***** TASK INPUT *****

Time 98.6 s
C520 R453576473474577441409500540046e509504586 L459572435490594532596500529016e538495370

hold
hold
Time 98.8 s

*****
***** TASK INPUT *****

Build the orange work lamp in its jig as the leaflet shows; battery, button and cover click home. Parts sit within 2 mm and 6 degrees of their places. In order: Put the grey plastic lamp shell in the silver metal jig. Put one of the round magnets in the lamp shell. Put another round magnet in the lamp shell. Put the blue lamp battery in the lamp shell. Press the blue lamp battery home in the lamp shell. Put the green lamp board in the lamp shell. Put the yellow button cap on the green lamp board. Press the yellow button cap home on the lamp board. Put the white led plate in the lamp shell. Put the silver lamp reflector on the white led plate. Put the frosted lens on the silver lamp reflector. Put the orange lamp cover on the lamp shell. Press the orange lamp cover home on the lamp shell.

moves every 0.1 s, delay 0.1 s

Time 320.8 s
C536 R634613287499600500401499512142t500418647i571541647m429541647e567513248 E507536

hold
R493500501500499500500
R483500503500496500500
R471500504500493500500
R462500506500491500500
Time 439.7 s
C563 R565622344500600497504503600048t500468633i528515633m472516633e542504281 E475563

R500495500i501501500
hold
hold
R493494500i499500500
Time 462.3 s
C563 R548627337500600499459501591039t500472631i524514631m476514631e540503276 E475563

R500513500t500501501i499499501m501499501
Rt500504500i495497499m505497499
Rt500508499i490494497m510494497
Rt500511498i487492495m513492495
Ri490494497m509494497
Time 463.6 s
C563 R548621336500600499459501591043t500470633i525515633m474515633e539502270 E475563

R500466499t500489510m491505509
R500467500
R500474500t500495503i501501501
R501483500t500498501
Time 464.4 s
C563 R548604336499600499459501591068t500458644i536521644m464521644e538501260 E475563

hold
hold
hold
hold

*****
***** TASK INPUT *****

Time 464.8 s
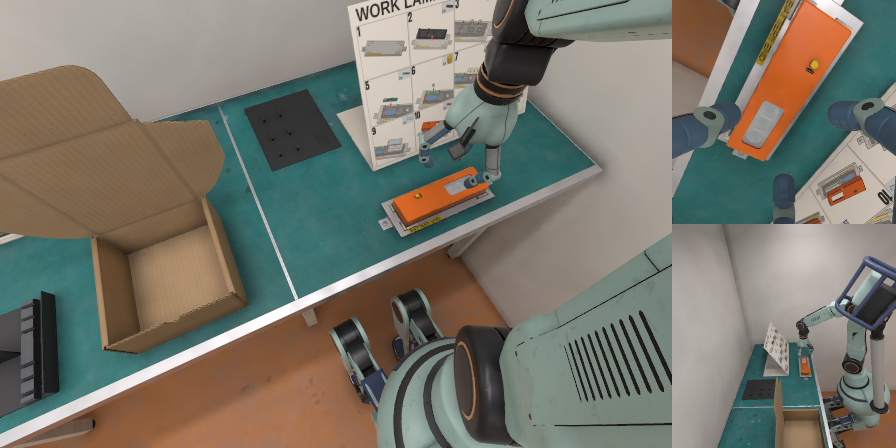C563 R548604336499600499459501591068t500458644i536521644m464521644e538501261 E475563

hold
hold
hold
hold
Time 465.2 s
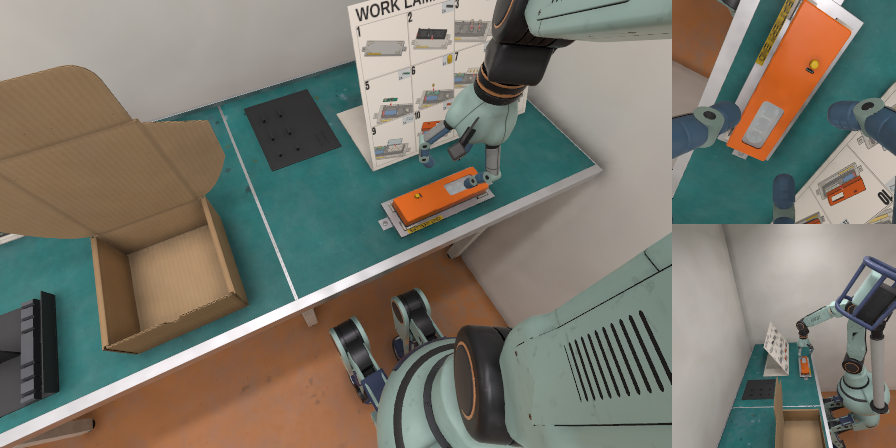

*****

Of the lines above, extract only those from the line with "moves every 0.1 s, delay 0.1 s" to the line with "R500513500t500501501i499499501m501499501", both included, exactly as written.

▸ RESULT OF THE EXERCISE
moves every 0.1 s, delay 0.1 s

Time 320.8 s
C536 R634613287499600500401499512142t500418647i571541647m429541647e567513248 E507536

hold
R493500501500499500500
R483500503500496500500
R471500504500493500500
R462500506500491500500
Time 439.7 s
C563 R565622344500600497504503600048t500468633i528515633m472516633e542504281 E475563

R500495500i501501500
hold
hold
R493494500i499500500
Time 462.3 s
C563 R548627337500600499459501591039t500472631i524514631m476514631e540503276 E475563

R500513500t500501501i499499501m501499501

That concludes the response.